I walk in, “Oh my God, these people are laughing like there’s—.” They are joking; seeing the bright side of things; putting on a positive spin; laugh after laugh… You would have loved it, I’m sure, to see those poor-little-handicapped having such a rip-roaring good time. Wait, did I tell you I sat down? No, I couldn’t, for there weren’t any kitchen chairs (work with me, here) So I knelt. They say, “A man never stands so tall as when he kneels to help a child.”

I knelt, eye level, amongst the laughter… I humbly opened my heart, kindly thinking, “How can I bear to be be an uptight Mr. Spock, when that’s not what these guys need right now?” … (They also needed small talk)

You know the problem with making eye contact? You better not have self-esteem issues, because it means someone is looking right back at you. For a second I worried, “Oh God, do they know I haven’t dusted the warp drive coils?” But then I remembered: I’m trying to always be humble and kind here, like in the song. If I’m humble, then I don’t have any grand expectations that my coils will be dusted and shiny-polished. Therefore? I can’t be hurt. Besides, who can focus inward on being hurt and outward on being kind, both at the same time? (No one, especially not if they are trying to use a laser pointer.) The nice thing about being low-to-the-ground? If you tip over you have nowhere to fall.

Would you believe I told why the chicken crossed the road and why firemen wear red suspenders? Actually, no, I didn’t. We didn’t tell any prepared jokes: Life itself is funny enough, if you look at it slant.

Parting Concepts
So that’s it.
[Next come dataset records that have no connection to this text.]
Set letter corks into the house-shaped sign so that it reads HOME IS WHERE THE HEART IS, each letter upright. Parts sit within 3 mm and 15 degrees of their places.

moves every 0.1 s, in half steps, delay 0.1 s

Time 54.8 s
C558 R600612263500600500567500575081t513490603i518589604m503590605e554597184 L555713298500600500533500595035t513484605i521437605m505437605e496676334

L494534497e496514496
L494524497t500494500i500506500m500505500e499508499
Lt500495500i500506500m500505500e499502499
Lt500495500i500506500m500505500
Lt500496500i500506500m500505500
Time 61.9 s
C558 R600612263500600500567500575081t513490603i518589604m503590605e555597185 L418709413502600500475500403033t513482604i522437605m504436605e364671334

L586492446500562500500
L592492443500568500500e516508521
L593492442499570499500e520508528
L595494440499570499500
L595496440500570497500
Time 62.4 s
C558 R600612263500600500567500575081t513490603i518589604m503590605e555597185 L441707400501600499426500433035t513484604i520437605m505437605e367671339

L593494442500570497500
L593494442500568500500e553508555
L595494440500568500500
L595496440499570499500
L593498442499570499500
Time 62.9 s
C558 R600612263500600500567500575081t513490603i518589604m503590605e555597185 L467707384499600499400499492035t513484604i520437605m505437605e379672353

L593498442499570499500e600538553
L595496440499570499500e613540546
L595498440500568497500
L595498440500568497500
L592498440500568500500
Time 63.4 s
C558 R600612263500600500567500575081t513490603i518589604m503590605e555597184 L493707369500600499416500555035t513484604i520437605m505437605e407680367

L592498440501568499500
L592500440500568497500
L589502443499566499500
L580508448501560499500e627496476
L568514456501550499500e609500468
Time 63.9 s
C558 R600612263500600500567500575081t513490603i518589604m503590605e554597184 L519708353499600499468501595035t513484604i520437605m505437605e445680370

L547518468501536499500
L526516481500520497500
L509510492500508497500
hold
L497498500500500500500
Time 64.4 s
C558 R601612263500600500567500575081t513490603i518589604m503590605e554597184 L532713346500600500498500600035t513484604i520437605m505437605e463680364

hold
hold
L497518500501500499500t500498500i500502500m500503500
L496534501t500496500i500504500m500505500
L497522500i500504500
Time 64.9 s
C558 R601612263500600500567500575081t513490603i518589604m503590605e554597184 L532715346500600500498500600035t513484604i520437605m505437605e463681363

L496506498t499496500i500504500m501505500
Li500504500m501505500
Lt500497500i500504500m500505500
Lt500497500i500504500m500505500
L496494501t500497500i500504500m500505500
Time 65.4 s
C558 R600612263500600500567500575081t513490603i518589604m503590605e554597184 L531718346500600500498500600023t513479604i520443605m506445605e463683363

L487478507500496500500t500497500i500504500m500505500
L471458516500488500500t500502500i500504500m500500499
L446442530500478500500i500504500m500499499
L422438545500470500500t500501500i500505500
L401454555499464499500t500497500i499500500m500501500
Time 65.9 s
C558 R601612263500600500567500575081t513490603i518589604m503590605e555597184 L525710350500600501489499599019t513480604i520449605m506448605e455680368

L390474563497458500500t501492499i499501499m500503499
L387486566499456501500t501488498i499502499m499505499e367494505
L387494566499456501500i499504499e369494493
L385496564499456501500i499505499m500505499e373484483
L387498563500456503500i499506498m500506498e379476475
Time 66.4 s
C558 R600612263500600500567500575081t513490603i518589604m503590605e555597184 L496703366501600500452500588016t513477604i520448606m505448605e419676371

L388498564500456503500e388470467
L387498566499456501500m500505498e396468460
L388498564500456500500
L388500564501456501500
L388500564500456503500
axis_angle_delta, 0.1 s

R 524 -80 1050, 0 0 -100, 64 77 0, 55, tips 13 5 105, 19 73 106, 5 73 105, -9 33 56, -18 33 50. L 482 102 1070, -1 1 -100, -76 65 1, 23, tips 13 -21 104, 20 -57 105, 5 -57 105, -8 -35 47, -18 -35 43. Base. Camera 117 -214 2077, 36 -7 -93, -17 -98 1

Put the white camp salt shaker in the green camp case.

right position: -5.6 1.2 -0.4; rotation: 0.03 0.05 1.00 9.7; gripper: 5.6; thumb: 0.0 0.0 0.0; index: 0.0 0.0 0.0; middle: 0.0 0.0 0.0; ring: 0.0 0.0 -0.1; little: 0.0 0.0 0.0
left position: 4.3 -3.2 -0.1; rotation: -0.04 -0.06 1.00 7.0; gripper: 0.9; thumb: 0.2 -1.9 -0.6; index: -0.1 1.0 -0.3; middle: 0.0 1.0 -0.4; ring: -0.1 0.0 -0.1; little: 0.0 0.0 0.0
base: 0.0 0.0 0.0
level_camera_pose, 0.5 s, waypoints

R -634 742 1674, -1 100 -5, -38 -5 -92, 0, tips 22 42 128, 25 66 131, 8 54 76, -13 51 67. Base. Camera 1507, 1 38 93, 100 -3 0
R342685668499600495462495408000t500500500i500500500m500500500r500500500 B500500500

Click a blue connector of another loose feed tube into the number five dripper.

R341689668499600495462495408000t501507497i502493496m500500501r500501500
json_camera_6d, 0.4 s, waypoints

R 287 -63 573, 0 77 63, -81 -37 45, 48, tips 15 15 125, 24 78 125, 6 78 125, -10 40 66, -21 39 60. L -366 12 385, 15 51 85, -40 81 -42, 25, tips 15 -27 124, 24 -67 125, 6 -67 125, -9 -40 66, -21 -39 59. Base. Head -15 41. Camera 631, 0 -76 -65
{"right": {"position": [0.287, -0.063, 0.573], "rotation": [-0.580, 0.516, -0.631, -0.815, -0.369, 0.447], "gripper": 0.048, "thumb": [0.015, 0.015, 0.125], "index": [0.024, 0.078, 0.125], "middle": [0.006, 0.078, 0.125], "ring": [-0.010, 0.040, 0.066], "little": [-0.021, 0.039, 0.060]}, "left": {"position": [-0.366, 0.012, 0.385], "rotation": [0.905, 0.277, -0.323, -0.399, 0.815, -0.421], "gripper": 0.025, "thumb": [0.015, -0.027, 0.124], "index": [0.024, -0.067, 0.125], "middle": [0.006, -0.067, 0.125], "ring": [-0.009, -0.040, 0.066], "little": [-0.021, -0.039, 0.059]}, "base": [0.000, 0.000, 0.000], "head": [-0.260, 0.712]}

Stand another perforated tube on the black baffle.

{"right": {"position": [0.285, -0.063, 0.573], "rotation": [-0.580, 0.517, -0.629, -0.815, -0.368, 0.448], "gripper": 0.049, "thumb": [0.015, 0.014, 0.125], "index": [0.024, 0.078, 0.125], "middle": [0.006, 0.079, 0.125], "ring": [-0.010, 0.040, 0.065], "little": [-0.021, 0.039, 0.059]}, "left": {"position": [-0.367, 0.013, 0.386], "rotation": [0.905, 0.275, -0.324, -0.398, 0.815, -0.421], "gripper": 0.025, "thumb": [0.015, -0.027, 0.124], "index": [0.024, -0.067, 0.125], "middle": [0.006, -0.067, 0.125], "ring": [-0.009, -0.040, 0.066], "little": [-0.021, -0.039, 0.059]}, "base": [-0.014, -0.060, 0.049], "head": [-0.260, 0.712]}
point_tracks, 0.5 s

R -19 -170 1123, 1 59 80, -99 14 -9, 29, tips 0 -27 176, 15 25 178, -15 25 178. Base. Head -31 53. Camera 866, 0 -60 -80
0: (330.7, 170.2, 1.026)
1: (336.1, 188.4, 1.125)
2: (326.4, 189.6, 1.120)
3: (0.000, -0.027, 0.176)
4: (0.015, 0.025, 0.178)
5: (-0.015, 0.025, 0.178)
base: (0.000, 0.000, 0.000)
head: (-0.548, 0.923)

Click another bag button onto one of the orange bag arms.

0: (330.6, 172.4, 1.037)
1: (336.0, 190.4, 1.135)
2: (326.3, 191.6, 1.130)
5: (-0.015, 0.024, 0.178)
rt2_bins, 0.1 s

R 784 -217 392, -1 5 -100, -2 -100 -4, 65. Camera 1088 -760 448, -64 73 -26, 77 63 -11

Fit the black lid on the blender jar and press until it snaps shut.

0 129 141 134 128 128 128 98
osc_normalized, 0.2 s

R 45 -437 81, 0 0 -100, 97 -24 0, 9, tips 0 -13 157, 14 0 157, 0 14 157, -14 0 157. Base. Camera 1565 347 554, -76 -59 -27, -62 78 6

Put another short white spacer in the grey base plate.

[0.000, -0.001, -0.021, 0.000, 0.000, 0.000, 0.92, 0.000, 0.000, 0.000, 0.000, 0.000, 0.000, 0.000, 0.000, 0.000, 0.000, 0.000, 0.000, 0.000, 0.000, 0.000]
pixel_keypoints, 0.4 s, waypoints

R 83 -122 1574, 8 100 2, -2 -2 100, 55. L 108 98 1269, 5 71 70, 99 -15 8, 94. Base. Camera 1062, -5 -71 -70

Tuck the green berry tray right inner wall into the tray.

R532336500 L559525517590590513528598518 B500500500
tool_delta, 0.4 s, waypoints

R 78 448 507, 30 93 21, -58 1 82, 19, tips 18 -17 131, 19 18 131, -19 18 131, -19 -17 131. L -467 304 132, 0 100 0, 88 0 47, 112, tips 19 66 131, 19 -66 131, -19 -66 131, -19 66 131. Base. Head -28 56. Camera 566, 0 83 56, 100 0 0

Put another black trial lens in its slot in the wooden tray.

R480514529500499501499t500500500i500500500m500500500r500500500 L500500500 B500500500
My two specific concepts are “have permission” and “role model,” under the two umbrella concepts of being “humble” and “kind.”

One last Concept: I find humor helps me navigate a world that is just not as black and white as “it’s supposed to be.” And since Sheldon is from Texas, and I’m on a country and western theme just now, let me end by saying I am still chuckling, decades later, over a cunning old man in the western movie, The Outlaw Josey Wales. Now, I meant “navigate” as a metaphor, but this scruffy old fellow actually has to navigate a river—right between the blue and the grey, the union and the confederacy, the North and South—just when the boys on both sides of the river are standing there with their guns.  Actually the war has just ended, but they still have their guns. Of course they do, they aren’t in Canada, Toto.

Specifically, the old man runs a ferry, using an overhead rope and pulley, like a really big clothesline. He crams Josey Wales and his horse into the ferry with him. Then the cheerful man starts pulling them all across—after collecting his money in advance. Josey is a southerner, so old man gives a rousing rendition of, “Oh I wish I was in the land of cotton…” He catches his breath midstream, grins, and starts up “Mine eyes have seen the glory of the coming of the Lord…” I think the old survivor had a terrific sense of humor, don’t you?


Sean Crawford
Trying to keep a straight face
around my Yankee friends,
from Maine to Miami,
who believe in polarized politics,
March, 2017 A.—wait … A.D. or A.C.E.? (After Common Era)
Hey, if I can take out that “u” from humour, then I can take out that blasted “E” too!
in 2017 A.D.


Footnotes:
~You can be taught the Pythagorus theorem in two seconds, to learn how to think rigourously takes time: Hence our teacher had us re-invent the theorem. This essay is to give you the theorem, but it takes some processing-time to be comic-wise in everyday life... Drop me a line, Sheldon, and tell me how this works out for you.

~Update: I meant my blue Spock shirt as a joke, but last week I was in Edmonton, at a comic book store, and—there really is such a thing, now, as a Spock shirt. Man, our economy gets more affluent every day!
(I was looking for the Doctor Who Apollo astronaut, from the fate of the 11th doctor. No luck. So I went all the way to London, to the BBC Who Store. Still no luck)

~Free Fall Fridays has to break with the tradition of being open on Good Friday because we won't be able to get into our own building, the City of Calgary's new Creative Space ...how uncreative is that?




1 comment:

  1. Thanks Sean. Humour keeps me alive. I was very disappointed with the Good Friday closing. Enjoy your holiday.